2FA with krb5

Dan Mahoney danm at prime.gushi.org
Thu Oct 7 23:54:26 EDT 2021


So, there’a an assumption here: all the kerberos 2fa stuff is really only used when you kinit.  And that extra protcol is the one where the three differing protocols come in.  Just like sshd’s Password Authentication vs Challenge Response Authentication, the client has to be *able* to ask for more info.

Here’s my use case.

I ssh in to things.  Sometimes from MacOS, sometimes from iPadOS.  Some of our things require a kerberos ticket *or* some other 2fa, typically used in cases where you can’t kinit.

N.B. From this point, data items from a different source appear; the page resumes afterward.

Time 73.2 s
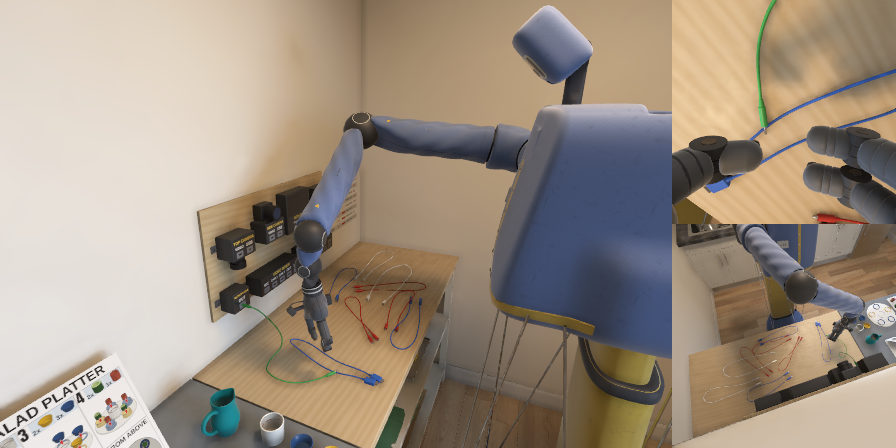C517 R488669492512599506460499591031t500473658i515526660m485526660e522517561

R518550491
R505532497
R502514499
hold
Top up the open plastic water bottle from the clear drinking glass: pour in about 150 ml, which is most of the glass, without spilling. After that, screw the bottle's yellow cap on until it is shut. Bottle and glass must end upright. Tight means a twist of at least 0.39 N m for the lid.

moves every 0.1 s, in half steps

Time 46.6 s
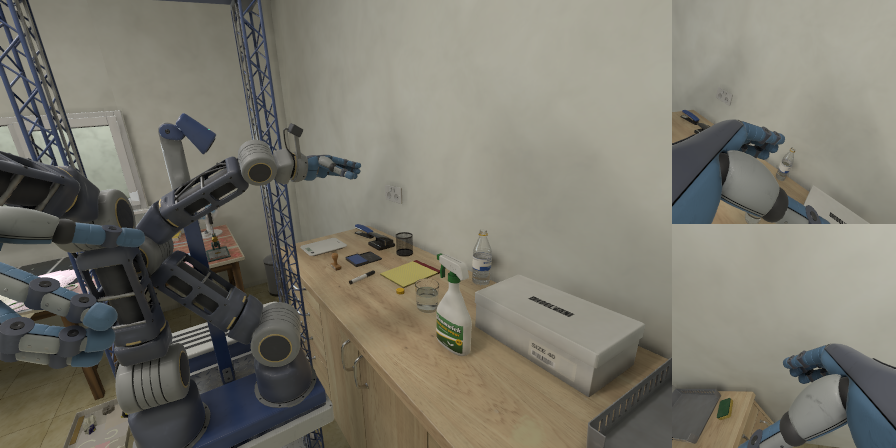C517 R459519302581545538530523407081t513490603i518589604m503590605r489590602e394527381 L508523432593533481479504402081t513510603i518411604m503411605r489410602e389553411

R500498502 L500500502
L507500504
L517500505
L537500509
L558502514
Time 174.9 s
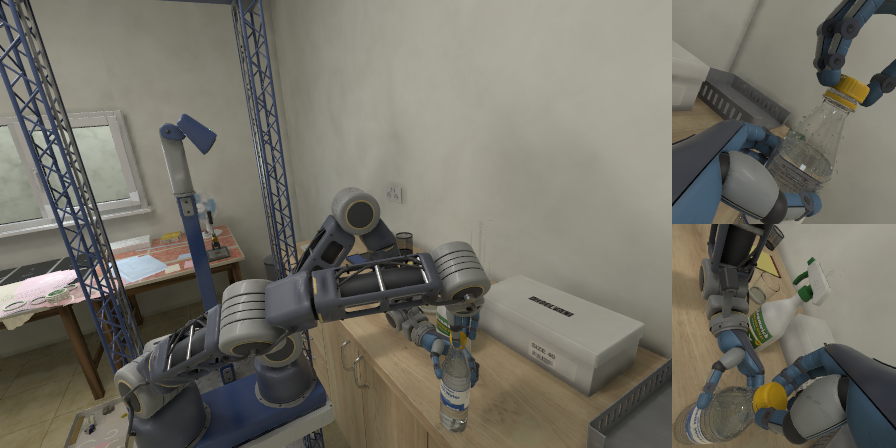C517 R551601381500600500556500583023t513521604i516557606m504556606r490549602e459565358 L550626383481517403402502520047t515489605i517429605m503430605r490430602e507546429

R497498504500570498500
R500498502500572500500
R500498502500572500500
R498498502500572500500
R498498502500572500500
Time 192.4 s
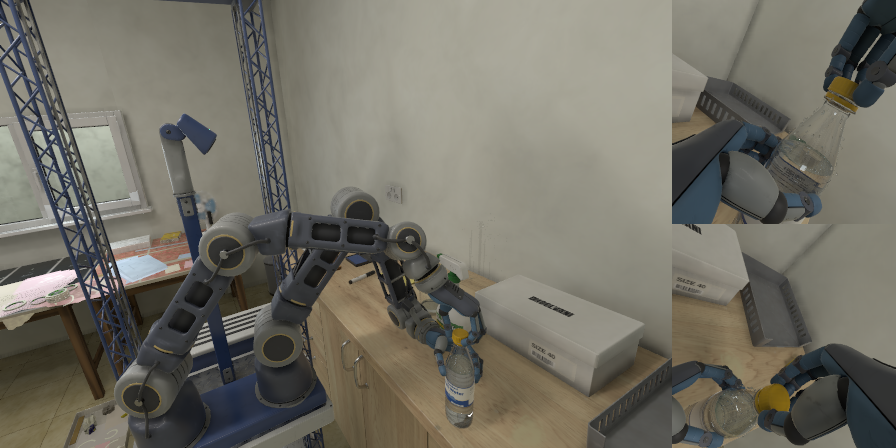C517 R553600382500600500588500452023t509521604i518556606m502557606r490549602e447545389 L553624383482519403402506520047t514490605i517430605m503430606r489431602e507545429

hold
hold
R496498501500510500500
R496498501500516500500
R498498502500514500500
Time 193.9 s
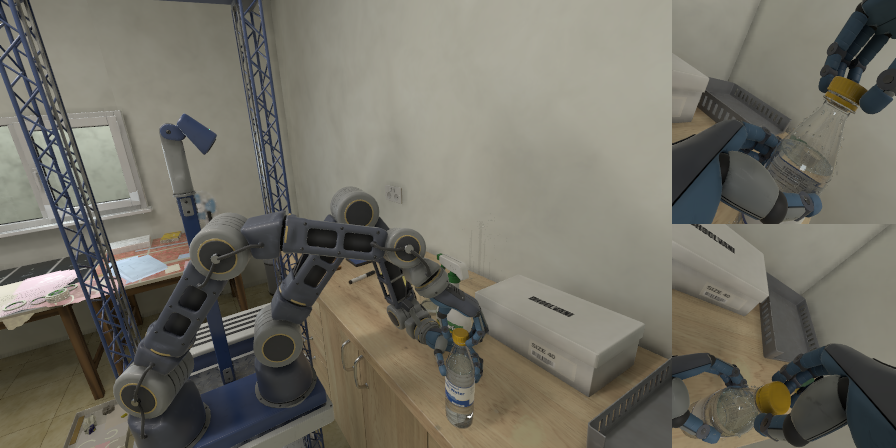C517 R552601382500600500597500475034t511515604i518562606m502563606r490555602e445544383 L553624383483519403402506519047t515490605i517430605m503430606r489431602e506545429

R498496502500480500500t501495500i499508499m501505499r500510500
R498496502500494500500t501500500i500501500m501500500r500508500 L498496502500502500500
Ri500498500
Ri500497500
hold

If you’re using kerberos in some other way (say, normal HTTP basic auth via mod_auth_kerb), you don’t have the benefit of the 2fa.  (You can tell apache not to let that work, and simply have your users forced to use ticket auth, but that doesn’t work on Android, iOS, iPadOS, etc).  

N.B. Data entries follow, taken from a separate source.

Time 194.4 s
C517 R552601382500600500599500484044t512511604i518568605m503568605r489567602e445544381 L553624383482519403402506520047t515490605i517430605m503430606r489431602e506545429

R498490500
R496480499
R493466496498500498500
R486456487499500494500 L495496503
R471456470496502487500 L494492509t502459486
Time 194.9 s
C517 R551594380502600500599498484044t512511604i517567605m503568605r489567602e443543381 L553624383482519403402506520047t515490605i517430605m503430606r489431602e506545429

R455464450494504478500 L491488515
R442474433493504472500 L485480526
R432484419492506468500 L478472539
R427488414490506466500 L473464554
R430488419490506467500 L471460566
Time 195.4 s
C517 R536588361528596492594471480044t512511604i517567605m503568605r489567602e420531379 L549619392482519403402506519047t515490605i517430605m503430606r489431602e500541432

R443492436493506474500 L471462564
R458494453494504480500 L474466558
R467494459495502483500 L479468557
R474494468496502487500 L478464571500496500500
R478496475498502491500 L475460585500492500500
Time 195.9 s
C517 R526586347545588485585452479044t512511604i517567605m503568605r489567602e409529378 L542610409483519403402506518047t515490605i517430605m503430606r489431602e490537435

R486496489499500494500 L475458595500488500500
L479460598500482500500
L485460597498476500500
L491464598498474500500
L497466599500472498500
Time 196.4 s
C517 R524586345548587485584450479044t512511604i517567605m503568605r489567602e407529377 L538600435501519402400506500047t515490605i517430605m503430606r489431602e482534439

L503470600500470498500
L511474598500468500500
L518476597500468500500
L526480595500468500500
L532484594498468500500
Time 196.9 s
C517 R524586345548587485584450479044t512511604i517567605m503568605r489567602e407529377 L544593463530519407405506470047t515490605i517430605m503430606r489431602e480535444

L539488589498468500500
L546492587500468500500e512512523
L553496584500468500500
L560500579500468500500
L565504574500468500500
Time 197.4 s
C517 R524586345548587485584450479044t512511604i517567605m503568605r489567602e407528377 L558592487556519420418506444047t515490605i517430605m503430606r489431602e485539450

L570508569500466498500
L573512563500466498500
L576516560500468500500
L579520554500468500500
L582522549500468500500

HTTP Basic Auth has no support for asking for additional factors — you can, depending on the application, ask for a 2fa code, or use the “put your 2fa token at the end of the password, but I don’t know if keberos knows how to split this off — and continue allowing it when the 2fa value continues changing.

Same goes for GSSAPI Auth with sshd — if you’re using either the builtin KerberosAuthentication or the alternative, pam with pam_krb5, you can fall back to password authentication and then use something like pam-whatever-other-2fa provider to get the same net effect.  I don’t know what the KDC says in those cases, if it refuses to work at all because no 2fa was presented, or if it Just Works.

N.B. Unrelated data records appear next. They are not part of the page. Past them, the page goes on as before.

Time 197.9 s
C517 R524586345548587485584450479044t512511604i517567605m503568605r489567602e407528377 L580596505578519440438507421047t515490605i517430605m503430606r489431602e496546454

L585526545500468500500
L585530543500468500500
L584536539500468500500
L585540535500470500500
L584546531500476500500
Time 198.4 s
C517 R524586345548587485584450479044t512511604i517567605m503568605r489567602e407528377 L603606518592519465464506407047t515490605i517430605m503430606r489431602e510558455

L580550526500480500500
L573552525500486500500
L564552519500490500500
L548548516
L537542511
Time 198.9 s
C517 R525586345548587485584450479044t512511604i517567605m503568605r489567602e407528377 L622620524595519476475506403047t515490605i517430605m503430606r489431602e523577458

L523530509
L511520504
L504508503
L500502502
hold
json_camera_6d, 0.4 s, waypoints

And Radius, I get it but...I know for example with SecurID, one of the things you can do is talk to the SecurID server over RADIUS, and I’m pretty sure other 2fa servers (mypw, cryptocard, etc) do the same thing.  Radius isn’t an unreasonable protocol, but there’s no RADIUS server for, say, Google Authenticator, or OPIE.

You could have your KDC talk ta a RADIUS server that’s talking to a PAM service that calls some sort of 2fa server.  That feels…duct-tapey.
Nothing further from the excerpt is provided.